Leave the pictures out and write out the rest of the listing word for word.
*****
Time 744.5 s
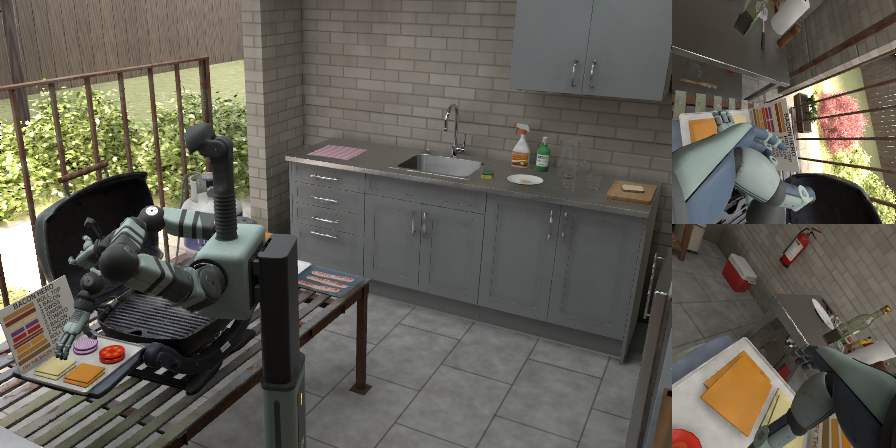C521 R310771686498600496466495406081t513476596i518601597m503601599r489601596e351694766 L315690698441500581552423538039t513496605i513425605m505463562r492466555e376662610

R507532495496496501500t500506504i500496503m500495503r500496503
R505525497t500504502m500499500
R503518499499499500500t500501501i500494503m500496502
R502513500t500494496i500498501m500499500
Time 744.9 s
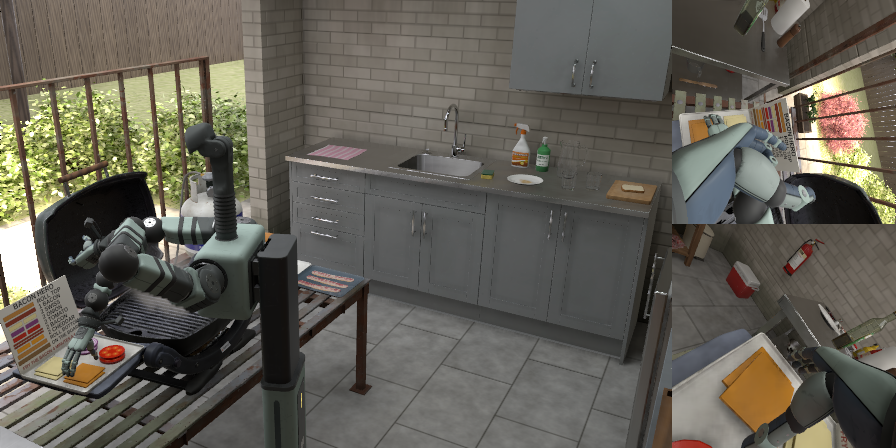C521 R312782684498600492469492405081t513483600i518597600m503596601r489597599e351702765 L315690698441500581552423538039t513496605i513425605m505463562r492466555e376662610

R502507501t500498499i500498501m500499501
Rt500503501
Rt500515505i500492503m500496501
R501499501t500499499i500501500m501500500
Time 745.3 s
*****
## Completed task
Time 744.5 s
C521 R310771686498600496466495406081t513476596i518601597m503601599r489601596e351694766 L315690698441500581552423538039t513496605i513425605m505463562r492466555e376662610

R507532495496496501500t500506504i500496503m500495503r500496503
R505525497t500504502m500499500
R503518499499499500500t500501501i500494503m500496502
R502513500t500494496i500498501m500499500
Time 744.9 s
C521 R312782684498600492469492405081t513483600i518597600m503596601r489597599e351702765 L315690698441500581552423538039t513496605i513425605m505463562r492466555e376662610

R502507501t500498499i500498501m500499501
Rt500503501
Rt500515505i500492503m500496501
R501499501t500499499i500501500m501500500
Time 745.3 s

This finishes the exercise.